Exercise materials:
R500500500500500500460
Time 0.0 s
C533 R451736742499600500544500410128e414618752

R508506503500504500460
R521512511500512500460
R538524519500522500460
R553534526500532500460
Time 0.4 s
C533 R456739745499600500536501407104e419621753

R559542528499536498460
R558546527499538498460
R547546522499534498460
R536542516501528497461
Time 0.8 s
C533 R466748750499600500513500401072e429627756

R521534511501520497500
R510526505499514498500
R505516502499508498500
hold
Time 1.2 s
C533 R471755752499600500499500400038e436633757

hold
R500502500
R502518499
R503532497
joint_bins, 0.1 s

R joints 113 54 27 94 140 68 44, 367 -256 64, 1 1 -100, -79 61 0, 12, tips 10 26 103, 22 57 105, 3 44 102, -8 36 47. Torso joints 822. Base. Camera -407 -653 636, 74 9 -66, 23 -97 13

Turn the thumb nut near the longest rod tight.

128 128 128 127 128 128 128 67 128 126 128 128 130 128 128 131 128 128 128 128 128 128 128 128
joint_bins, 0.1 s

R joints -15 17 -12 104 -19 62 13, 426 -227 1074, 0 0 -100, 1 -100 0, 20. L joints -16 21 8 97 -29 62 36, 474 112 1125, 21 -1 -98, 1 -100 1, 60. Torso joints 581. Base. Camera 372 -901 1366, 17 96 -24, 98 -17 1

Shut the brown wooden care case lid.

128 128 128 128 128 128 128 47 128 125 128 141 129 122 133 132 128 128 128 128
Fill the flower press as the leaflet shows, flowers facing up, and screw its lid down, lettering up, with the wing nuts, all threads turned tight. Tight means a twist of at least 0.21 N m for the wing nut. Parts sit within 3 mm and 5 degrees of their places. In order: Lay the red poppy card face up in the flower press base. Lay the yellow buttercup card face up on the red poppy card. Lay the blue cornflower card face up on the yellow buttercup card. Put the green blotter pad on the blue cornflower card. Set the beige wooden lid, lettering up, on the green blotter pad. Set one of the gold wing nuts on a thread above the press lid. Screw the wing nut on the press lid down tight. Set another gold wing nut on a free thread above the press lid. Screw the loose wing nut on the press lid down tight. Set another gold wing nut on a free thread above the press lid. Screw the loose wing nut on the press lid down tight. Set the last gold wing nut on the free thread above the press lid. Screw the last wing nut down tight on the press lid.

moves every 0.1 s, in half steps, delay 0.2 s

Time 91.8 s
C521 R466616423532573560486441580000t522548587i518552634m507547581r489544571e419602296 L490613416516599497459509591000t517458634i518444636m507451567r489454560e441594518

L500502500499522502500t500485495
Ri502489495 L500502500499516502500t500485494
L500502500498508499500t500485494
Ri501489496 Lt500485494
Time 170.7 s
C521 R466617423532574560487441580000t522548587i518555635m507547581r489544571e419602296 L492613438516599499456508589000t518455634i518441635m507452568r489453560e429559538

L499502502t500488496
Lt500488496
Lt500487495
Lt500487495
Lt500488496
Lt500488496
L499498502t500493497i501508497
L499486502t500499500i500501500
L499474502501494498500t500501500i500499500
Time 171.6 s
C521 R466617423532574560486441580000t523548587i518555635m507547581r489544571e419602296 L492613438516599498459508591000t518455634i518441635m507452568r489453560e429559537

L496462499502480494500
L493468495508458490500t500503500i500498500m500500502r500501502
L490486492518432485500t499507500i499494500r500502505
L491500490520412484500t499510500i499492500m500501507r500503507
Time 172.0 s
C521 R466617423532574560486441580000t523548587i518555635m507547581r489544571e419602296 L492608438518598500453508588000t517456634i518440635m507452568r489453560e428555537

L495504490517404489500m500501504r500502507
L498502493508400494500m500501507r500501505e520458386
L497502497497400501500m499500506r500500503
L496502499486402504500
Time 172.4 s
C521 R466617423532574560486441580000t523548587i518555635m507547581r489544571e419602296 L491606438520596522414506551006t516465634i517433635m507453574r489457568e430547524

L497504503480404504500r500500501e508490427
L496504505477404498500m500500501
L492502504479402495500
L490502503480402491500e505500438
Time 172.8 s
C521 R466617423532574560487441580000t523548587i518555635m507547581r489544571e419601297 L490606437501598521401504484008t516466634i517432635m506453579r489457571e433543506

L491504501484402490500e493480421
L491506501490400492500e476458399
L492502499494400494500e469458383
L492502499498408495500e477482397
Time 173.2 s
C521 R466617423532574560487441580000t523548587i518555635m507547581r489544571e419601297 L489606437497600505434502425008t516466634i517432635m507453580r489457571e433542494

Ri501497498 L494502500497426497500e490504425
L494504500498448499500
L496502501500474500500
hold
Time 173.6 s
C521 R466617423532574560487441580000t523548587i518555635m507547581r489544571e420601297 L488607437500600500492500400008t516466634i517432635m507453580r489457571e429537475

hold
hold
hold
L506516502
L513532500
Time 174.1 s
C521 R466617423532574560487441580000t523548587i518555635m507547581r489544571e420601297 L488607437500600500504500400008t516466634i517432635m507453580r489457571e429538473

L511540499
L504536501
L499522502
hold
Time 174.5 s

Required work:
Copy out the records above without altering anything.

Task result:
R500500500500500500460
Time 0.0 s
C533 R451736742499600500544500410128e414618752

R508506503500504500460
R521512511500512500460
R538524519500522500460
R553534526500532500460
Time 0.4 s
C533 R456739745499600500536501407104e419621753

R559542528499536498460
R558546527499538498460
R547546522499534498460
R536542516501528497461
Time 0.8 s
C533 R466748750499600500513500401072e429627756

R521534511501520497500
R510526505499514498500
R505516502499508498500
hold
Time 1.2 s
C533 R471755752499600500499500400038e436633757

hold
R500502500
R502518499
R503532497
joint_bins, 0.1 s

R joints 113 54 27 94 140 68 44, 367 -256 64, 1 1 -100, -79 61 0, 12, tips 10 26 103, 22 57 105, 3 44 102, -8 36 47. Torso joints 822. Base. Camera -407 -653 636, 74 9 -66, 23 -97 13

Turn the thumb nut near the longest rod tight.

128 128 128 127 128 128 128 67 128 126 128 128 130 128 128 131 128 128 128 128 128 128 128 128
joint_bins, 0.1 s

R joints -15 17 -12 104 -19 62 13, 426 -227 1074, 0 0 -100, 1 -100 0, 20. L joints -16 21 8 97 -29 62 36, 474 112 1125, 21 -1 -98, 1 -100 1, 60. Torso joints 581. Base. Camera 372 -901 1366, 17 96 -24, 98 -17 1

Shut the brown wooden care case lid.

128 128 128 128 128 128 128 47 128 125 128 141 129 122 133 132 128 128 128 128
Fill the flower press as the leaflet shows, flowers facing up, and screw its lid down, lettering up, with the wing nuts, all threads turned tight. Tight means a twist of at least 0.21 N m for the wing nut. Parts sit within 3 mm and 5 degrees of their places. In order: Lay the red poppy card face up in the flower press base. Lay the yellow buttercup card face up on the red poppy card. Lay the blue cornflower card face up on the yellow buttercup card. Put the green blotter pad on the blue cornflower card. Set the beige wooden lid, lettering up, on the green blotter pad. Set one of the gold wing nuts on a thread above the press lid. Screw the wing nut on the press lid down tight. Set another gold wing nut on a free thread above the press lid. Screw the loose wing nut on the press lid down tight. Set another gold wing nut on a free thread above the press lid. Screw the loose wing nut on the press lid down tight. Set the last gold wing nut on the free thread above the press lid. Screw the last wing nut down tight on the press lid.

moves every 0.1 s, in half steps, delay 0.2 s

Time 91.8 s
C521 R466616423532573560486441580000t522548587i518552634m507547581r489544571e419602296 L490613416516599497459509591000t517458634i518444636m507451567r489454560e441594518

L500502500499522502500t500485495
Ri502489495 L500502500499516502500t500485494
L500502500498508499500t500485494
Ri501489496 Lt500485494
Time 170.7 s
C521 R466617423532574560487441580000t522548587i518555635m507547581r489544571e419602296 L492613438516599499456508589000t518455634i518441635m507452568r489453560e429559538

L499502502t500488496
Lt500488496
Lt500487495
Lt500487495
Lt500488496
Lt500488496
L499498502t500493497i501508497
L499486502t500499500i500501500
L499474502501494498500t500501500i500499500
Time 171.6 s
C521 R466617423532574560486441580000t523548587i518555635m507547581r489544571e419602296 L492613438516599498459508591000t518455634i518441635m507452568r489453560e429559537

L496462499502480494500
L493468495508458490500t500503500i500498500m500500502r500501502
L490486492518432485500t499507500i499494500r500502505
L491500490520412484500t499510500i499492500m500501507r500503507
Time 172.0 s
C521 R466617423532574560486441580000t523548587i518555635m507547581r489544571e419602296 L492608438518598500453508588000t517456634i518440635m507452568r489453560e428555537

L495504490517404489500m500501504r500502507
L498502493508400494500m500501507r500501505e520458386
L497502497497400501500m499500506r500500503
L496502499486402504500
Time 172.4 s
C521 R466617423532574560486441580000t523548587i518555635m507547581r489544571e419602296 L491606438520596522414506551006t516465634i517433635m507453574r489457568e430547524

L497504503480404504500r500500501e508490427
L496504505477404498500m500500501
L492502504479402495500
L490502503480402491500e505500438
Time 172.8 s
C521 R466617423532574560487441580000t523548587i518555635m507547581r489544571e419601297 L490606437501598521401504484008t516466634i517432635m506453579r489457571e433543506

L491504501484402490500e493480421
L491506501490400492500e476458399
L492502499494400494500e469458383
L492502499498408495500e477482397
Time 173.2 s
C521 R466617423532574560487441580000t523548587i518555635m507547581r489544571e419601297 L489606437497600505434502425008t516466634i517432635m507453580r489457571e433542494

Ri501497498 L494502500497426497500e490504425
L494504500498448499500
L496502501500474500500
hold
Time 173.6 s
C521 R466617423532574560487441580000t523548587i518555635m507547581r489544571e420601297 L488607437500600500492500400008t516466634i517432635m507453580r489457571e429537475

hold
hold
hold
L506516502
L513532500
Time 174.1 s
C521 R466617423532574560487441580000t523548587i518555635m507547581r489544571e420601297 L488607437500600500504500400008t516466634i517432635m507453580r489457571e429538473

L511540499
L504536501
L499522502
hold
Time 174.5 s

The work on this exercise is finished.